Find a pyramid containing a given cuboid under some constraints.

Question

Can someone help out with this geometry problem plase?

I have a pyramid $P$ with square basis and each of its 4 triangles is equilateral. I also have cuboid $C$ with height 25 and width 50, something like this:

So the volume of $C$ is $25 . 50 . 50 = 62500$

I need to find out how big the square base of $P$ must be in order for $P$ to fully contain $C$ with the bottom of $C$ being at distance $26$ from the square base of $P$.Basically the cube must be fully inside the pyramid and to hand $26$ units above the pyramid's floor.

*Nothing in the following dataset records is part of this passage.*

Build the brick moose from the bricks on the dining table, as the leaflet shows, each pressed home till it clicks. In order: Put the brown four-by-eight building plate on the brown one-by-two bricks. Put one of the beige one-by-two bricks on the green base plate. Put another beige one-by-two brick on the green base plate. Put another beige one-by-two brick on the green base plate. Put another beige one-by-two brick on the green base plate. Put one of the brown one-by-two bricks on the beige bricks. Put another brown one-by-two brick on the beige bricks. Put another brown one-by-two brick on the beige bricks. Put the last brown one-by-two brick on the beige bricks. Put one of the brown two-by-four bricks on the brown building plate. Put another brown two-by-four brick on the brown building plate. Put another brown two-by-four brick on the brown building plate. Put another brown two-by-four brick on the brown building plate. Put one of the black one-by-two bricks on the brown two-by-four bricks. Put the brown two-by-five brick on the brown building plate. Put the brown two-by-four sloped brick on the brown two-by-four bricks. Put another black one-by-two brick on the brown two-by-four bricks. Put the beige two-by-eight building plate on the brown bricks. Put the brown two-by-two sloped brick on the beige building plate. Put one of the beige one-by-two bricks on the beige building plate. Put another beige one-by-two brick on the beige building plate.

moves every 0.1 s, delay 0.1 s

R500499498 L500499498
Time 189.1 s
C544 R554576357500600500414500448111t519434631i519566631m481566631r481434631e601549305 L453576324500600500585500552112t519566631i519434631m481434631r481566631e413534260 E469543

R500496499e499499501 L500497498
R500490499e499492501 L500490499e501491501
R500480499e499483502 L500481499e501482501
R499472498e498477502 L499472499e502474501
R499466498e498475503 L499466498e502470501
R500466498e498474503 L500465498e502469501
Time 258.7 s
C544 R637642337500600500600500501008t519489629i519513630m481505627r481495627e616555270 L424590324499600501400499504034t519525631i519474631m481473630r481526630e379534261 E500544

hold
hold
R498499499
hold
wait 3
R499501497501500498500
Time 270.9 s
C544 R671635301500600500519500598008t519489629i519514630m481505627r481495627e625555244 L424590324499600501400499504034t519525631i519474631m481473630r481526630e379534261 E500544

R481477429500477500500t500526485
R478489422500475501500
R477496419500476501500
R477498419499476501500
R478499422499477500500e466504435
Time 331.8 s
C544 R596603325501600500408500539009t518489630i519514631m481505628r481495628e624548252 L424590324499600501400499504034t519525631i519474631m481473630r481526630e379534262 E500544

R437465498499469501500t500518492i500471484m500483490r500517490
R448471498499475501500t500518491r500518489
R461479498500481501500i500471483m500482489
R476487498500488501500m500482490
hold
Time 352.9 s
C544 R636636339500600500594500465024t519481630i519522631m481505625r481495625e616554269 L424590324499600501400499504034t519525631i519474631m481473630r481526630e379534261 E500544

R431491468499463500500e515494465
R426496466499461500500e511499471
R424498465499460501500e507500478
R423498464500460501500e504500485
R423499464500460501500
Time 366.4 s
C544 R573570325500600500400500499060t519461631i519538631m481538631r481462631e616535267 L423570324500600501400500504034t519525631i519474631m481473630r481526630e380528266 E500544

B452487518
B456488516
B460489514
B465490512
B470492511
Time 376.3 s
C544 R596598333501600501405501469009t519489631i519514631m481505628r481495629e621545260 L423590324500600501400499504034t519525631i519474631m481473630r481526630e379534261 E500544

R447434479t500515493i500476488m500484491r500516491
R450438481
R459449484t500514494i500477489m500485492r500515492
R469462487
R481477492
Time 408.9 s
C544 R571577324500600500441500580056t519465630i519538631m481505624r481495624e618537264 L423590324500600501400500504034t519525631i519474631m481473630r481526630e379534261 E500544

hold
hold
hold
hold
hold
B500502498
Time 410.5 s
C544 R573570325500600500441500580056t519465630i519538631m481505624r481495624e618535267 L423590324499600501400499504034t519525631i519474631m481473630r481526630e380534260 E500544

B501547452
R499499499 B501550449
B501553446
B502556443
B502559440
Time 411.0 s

Can someone give advice on how to solve this?I have no other info on the pyramid.Is it even possible to solve this with so little information?

Answer 1

The suggested cross section is shown. Let $h$ be the height of the pyramid above the top of $C$and let $w$ be half the width of the base. By similar triangles, $$ \frac{w}{h + 51} = \frac{25}{h}, \quad\text{or}\quad w = 25\left(1 + \frac{51}{h}\right). $$

Answer 2

Solution

Let the pyramid $ABCDE$ whose sides have length $L$. See figure 1.

Figure 1

The right angled triangles $\triangle ENF$ and $\triangle EMB$ are isosceles. (Check it out).

Using Pythagoras we get: $$GF=50 \sqrt{2}$$ and $$DB=L \sqrt{2}$$.

So $NF=25 \sqrt{2}$ and $MB=\frac{L \sqrt{2}}{2}$.

As $EM=MB$ we get: $$L=50+51 \sqrt{2}$$